Background

Karrikins (KARs) are butenolide compounds found in smoke that stimulate seed germination and enhance seedling photomorphogenesis of Arabidopsis thaliana (Flematti, 2004; Nelson et al., 2009, 2010 and 2012). KAR responses in Arabidopsis require the α/β-hydrolase KARRIKIN INSENSITIVE2/HYPOSENSITIVE TO LIGHT (KAI2/HTL) (Sun and Ni, 2011; Waters et al., 2012). KAI2 can bind KAR₁ in vitro and is thought to function as a KAR receptor (Guo et al., 2013). KAI2 works with the F-box protein MORE AXILLARY GROWTH2 (MAX2) to mediate KAR responses, likely through polyubiquitination and degradation of SUPPRESSOR OF MAX2 1 (SMAX1) (Nelson et al., 2011; Stanga et al., 2013; Waters et al., 2017). This signaling mechanism is highly similar to that of the plant hormone strigolactone (SL). In SL signaling, DWARF14 (D14)/DECREASED APICAL DOMINANCE2 (DAD2), which is an ancient paralog of KAI2, works with MAX2 to target a subset of SMAX1-LIKE proteins for degradation (Hamiaux et al., 2012; Waters et al., 2012; Jiang et al., 2013; Zhou et al., 2013; Soundappan et al., 2015; Wang et al., 2015). Interestingly, KAI2 and D14 are both responsive to rac-GR24, a commonly used racemate of synthetic SL analogs. However, they show different preferences for the two enantiomers in this mixture, only one of which has a stereochemical configuration that mimics natural SLs (Scaffidi et al., 2014; Waters et al., 2015; Flematti et al., 2016).

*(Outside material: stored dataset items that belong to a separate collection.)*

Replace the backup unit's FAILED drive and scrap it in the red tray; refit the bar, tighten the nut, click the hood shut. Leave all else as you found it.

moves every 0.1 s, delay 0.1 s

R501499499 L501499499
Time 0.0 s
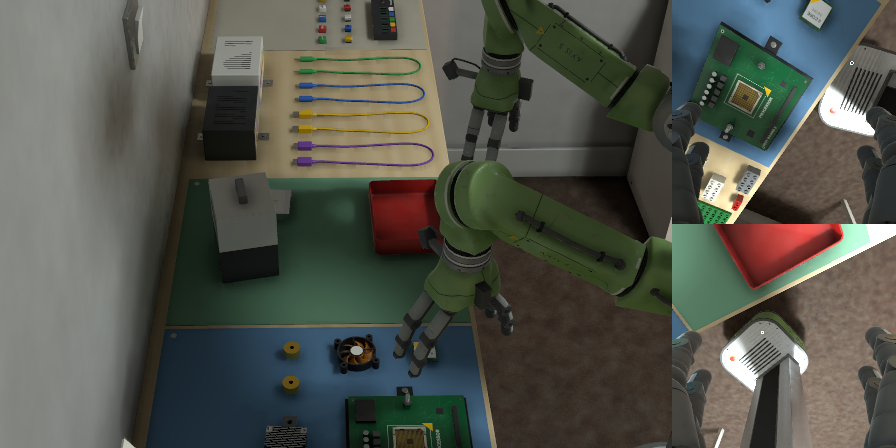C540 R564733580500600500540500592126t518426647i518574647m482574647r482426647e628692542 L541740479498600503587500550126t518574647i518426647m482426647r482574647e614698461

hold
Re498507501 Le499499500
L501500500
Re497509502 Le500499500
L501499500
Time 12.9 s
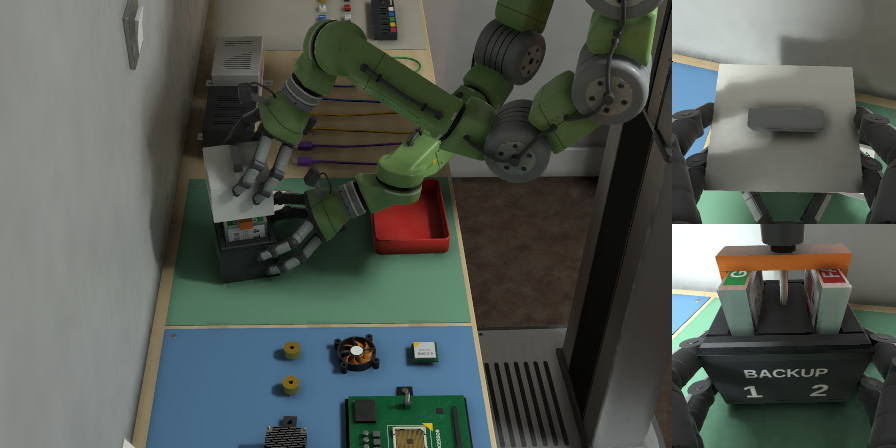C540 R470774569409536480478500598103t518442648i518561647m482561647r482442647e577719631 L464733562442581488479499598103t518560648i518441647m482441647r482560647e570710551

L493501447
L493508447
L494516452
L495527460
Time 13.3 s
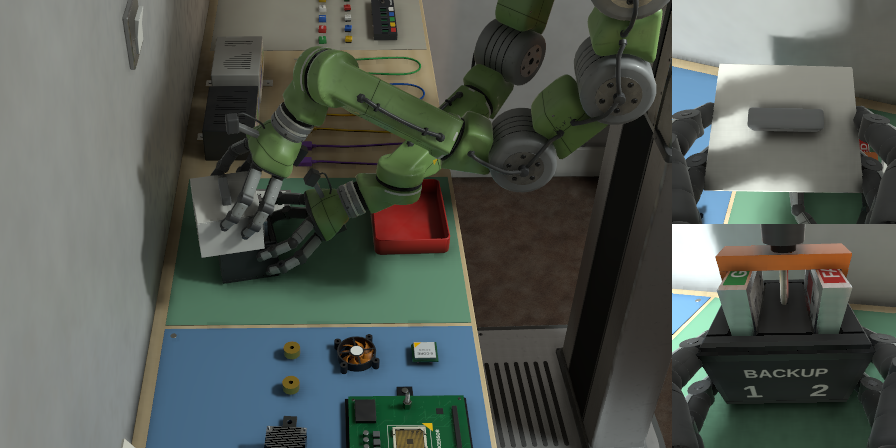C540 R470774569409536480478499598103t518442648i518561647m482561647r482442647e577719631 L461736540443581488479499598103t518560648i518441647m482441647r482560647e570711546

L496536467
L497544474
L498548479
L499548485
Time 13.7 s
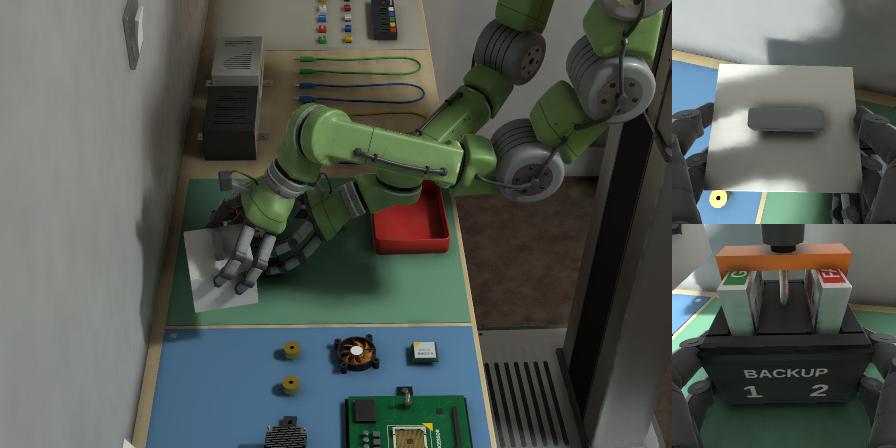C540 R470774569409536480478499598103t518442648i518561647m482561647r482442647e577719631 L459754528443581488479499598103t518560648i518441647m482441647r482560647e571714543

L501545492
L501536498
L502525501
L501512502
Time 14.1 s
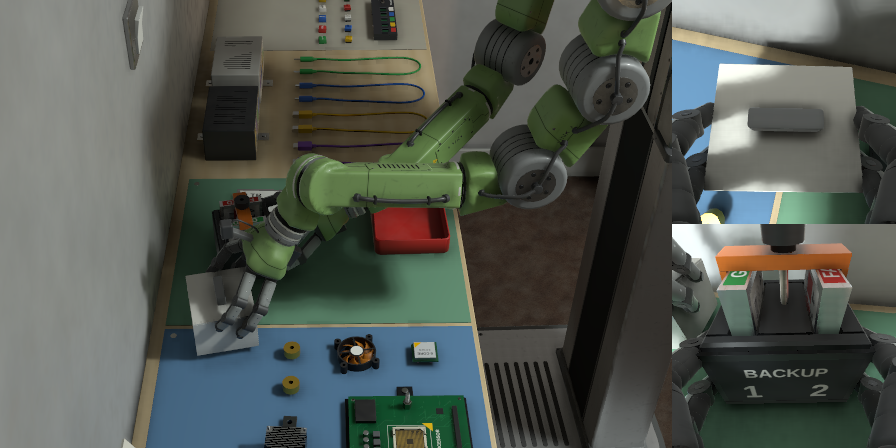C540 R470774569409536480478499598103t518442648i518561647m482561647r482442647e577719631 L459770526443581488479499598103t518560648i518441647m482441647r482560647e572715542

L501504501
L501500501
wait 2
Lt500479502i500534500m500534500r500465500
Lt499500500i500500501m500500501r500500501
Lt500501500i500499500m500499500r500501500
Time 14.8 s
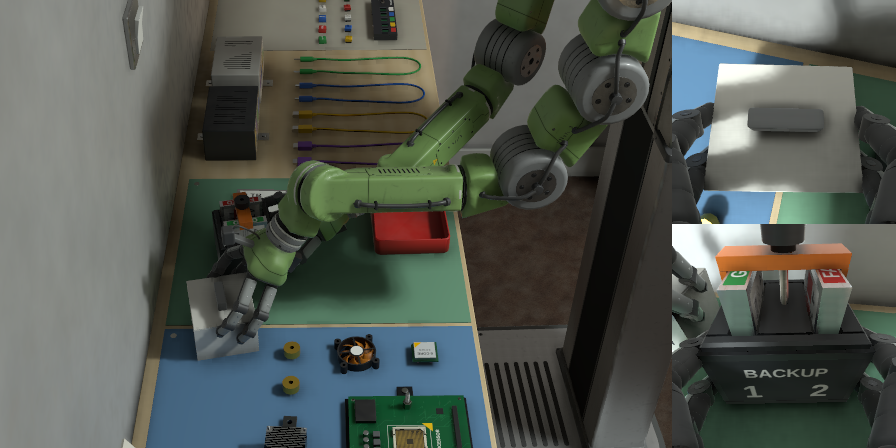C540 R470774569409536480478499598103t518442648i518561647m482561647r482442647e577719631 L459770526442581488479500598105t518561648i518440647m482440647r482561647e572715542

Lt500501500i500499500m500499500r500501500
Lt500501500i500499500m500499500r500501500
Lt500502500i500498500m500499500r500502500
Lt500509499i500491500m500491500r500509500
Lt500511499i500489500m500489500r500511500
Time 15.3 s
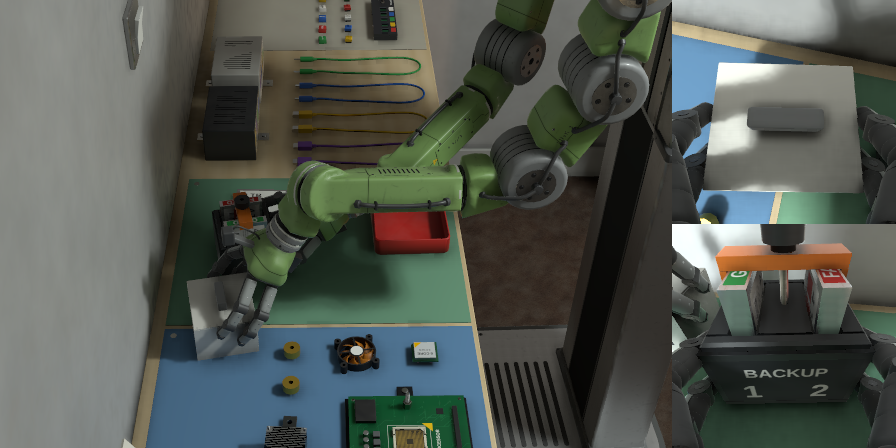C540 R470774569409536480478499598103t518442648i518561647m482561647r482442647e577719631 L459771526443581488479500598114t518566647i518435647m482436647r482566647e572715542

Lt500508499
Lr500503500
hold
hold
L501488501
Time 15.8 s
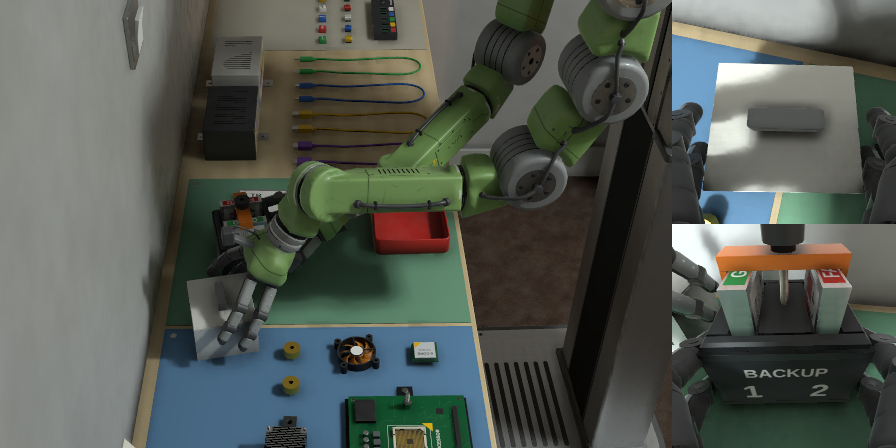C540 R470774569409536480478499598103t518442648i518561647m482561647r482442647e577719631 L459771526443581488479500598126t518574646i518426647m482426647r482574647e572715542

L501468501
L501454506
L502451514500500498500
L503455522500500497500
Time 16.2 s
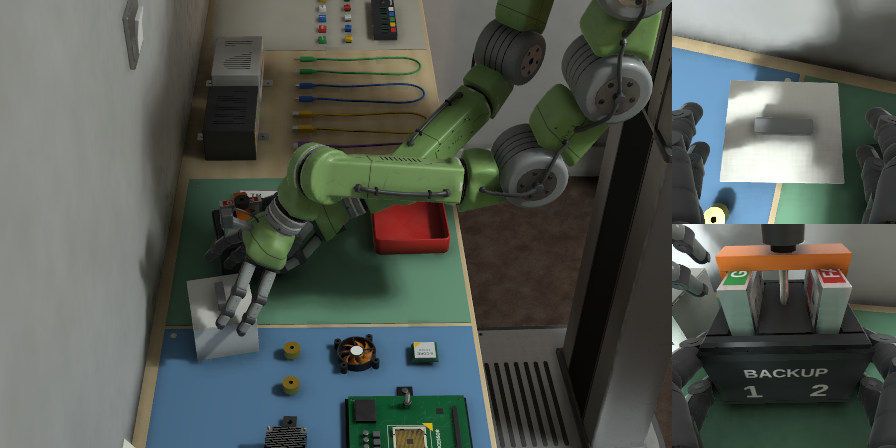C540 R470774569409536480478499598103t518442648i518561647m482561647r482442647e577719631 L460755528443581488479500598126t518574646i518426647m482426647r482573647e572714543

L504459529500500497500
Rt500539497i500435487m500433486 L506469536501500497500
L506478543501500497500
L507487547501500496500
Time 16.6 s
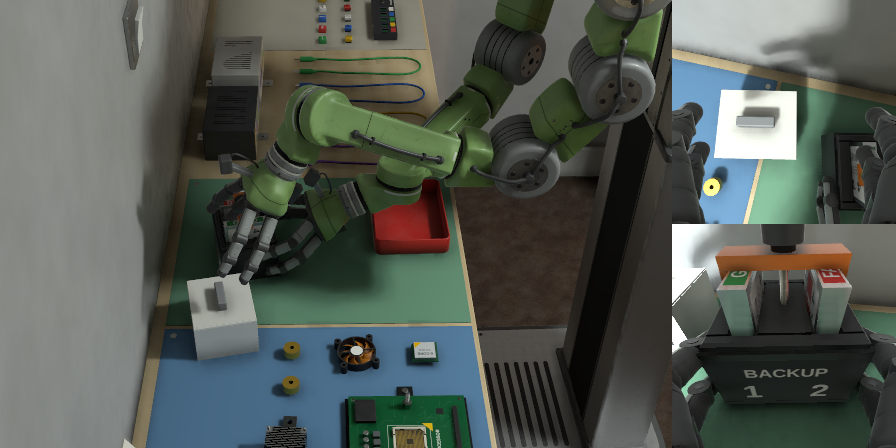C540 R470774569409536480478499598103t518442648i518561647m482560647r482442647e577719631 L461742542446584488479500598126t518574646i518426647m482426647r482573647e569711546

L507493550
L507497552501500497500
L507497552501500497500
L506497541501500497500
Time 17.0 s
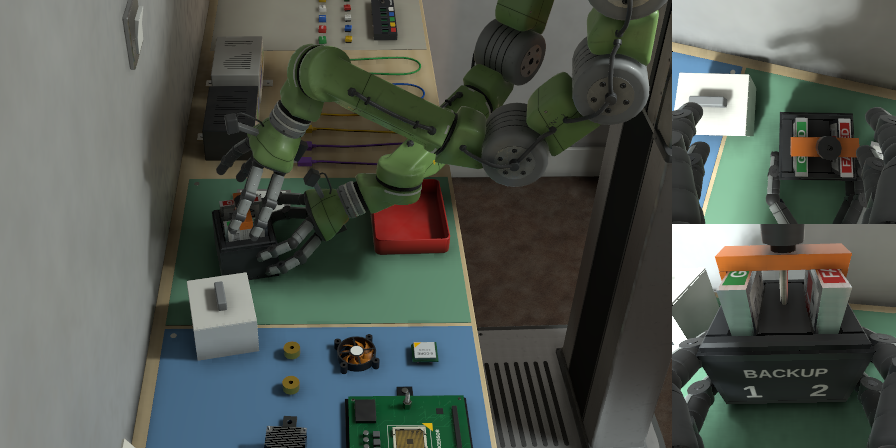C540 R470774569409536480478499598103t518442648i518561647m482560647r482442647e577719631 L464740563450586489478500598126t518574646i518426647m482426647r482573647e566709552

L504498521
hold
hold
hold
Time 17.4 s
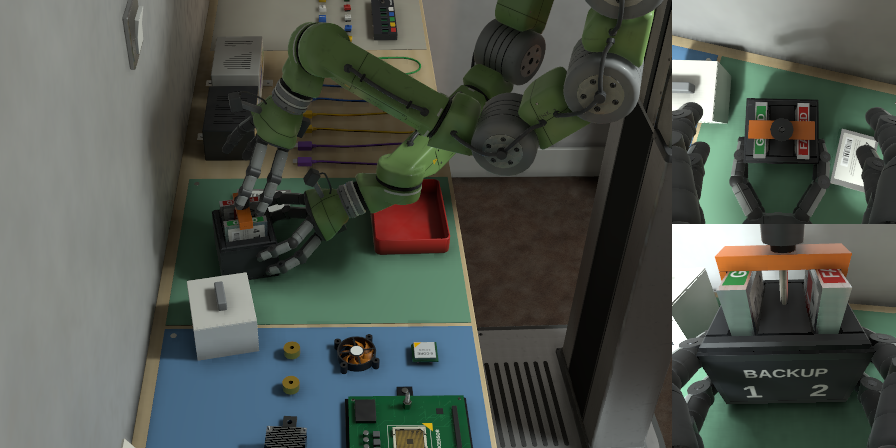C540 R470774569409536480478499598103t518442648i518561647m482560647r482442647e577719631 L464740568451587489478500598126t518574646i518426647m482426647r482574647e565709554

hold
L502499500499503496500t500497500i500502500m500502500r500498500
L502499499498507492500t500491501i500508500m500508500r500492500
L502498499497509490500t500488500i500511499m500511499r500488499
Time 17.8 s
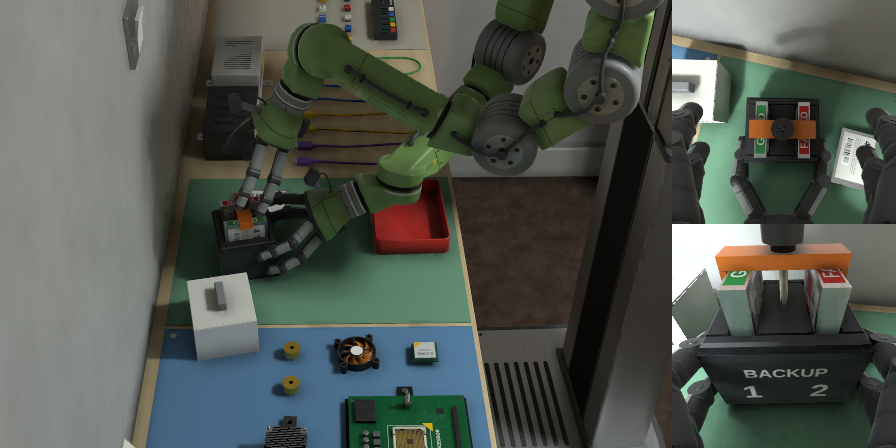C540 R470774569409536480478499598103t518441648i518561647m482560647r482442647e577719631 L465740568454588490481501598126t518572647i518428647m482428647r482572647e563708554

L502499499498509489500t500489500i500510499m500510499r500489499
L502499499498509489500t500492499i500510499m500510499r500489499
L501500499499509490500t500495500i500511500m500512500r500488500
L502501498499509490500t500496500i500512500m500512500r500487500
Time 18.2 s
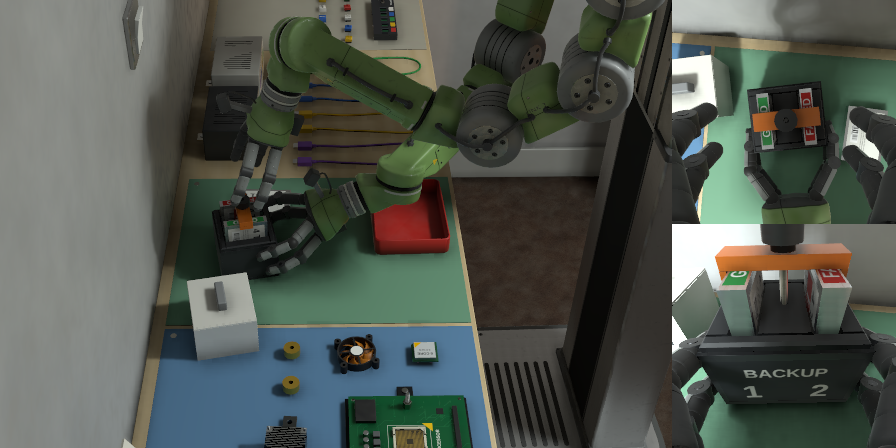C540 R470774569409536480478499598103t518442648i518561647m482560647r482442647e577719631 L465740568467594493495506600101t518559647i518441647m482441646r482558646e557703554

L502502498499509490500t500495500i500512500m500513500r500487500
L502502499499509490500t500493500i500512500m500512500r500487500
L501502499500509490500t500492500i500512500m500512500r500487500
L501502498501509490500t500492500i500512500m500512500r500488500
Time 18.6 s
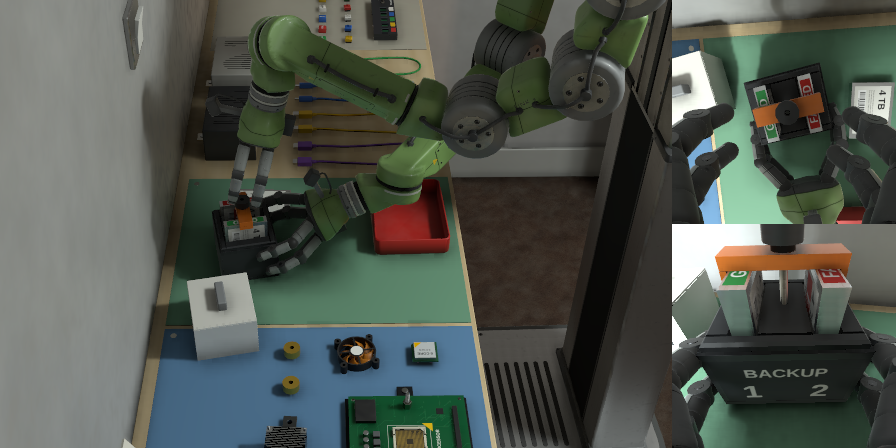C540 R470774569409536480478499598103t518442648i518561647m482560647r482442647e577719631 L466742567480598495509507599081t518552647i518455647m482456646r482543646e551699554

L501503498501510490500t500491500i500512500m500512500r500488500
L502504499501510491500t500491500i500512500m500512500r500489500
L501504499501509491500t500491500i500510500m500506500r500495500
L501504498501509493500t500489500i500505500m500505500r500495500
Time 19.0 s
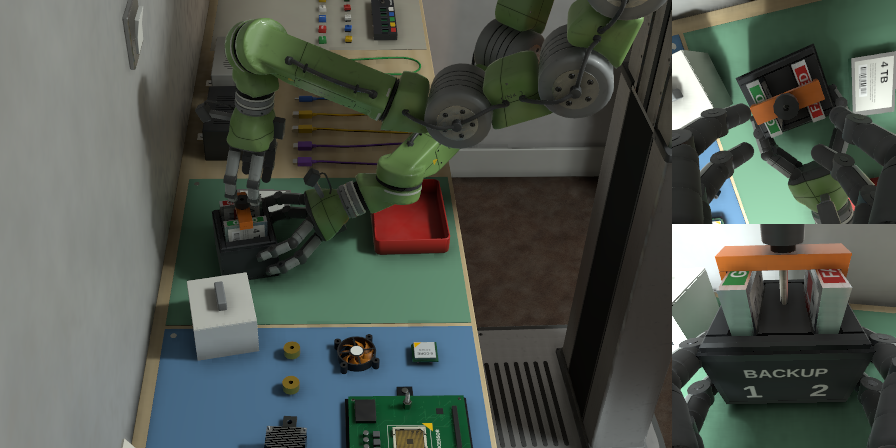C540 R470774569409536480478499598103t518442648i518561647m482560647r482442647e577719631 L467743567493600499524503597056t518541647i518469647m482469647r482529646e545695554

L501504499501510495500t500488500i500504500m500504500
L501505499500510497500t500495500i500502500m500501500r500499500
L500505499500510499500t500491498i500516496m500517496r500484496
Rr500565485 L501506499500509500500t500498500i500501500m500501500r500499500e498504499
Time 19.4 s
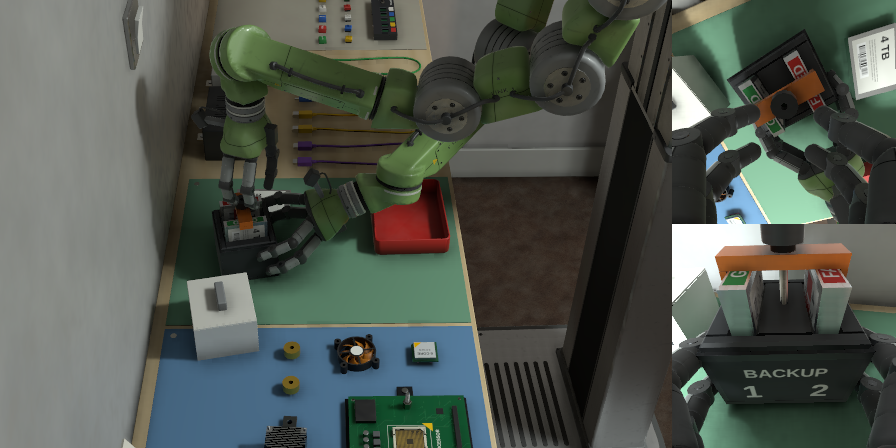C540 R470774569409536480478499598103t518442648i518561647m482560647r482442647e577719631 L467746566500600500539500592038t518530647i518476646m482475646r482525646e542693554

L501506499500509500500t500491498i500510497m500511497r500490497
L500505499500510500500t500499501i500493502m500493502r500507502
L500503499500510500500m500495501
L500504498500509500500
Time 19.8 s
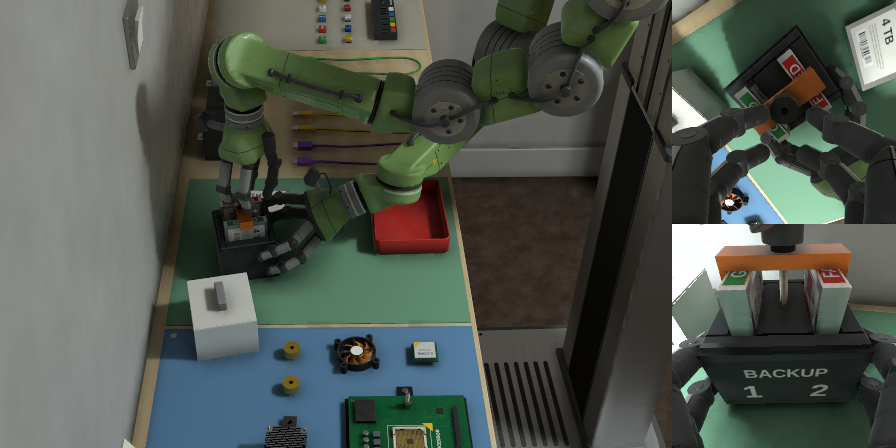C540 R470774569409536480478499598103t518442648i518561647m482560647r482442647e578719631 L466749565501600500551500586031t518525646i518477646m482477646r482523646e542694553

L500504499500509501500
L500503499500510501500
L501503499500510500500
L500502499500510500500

In addition to mediating KAR responses, there is growing evidence that the primary role of KAI2 is the recognition of an unknown endogenous signal known as KAI2 ligand (KL) (Conn and Nelson, 2015). Identification of KL will require a highly specific assay for the activation of KAI2. Recently, we found evidence that SMAX1 degradation occurs after KAR and rac-GR24 treatment, and this response requires MAX2 and KAI2 (Khosla et al., 2020b). This observation led us to develop a bioassay for SMAX1 degradation that is appealing as a direct and specific readout of KAI2 activation.

We generated a series of ratiometric reporter vectors (pRATIO) that can be used to assess protein abundance in vivo by monitoring the relative abundance of two co-expressed fluorescent or bioluminescent reporters, one of which is fused to a target protein of interest (Khosla et al., 2020a). Rather than express a pair of target and reference genes from two promoters on a single vector or two co-transformed vectors, in the pRATIO system the target and reference genes are transcribed on the same mRNA. Importantly, pRATIO vectors can normalize for differences in transformation efficiency or transgene expression across samples by encoding a 2A ribosomal skipping peptide from foot-and-mouth disease virus (FMDV) between the target and reference genes. During translation, the nascent 2A peptide blocks the ribosomal exit channel. This disrupts formation of the bond between the C-terminal Gly and Pro residues of the 2A peptide. Translation can resume on the mRNA, producing two proteins in near stoichiometric ratios (Luke and Ryan, 2018).

Here we present a detailed protocol for using the pRATIO system. As an example, we monitor KAR- and rac-GR24- induced proteolysis of Arabidopsis SMAX1 that has been transiently expressed in Nicotiana benthamiana.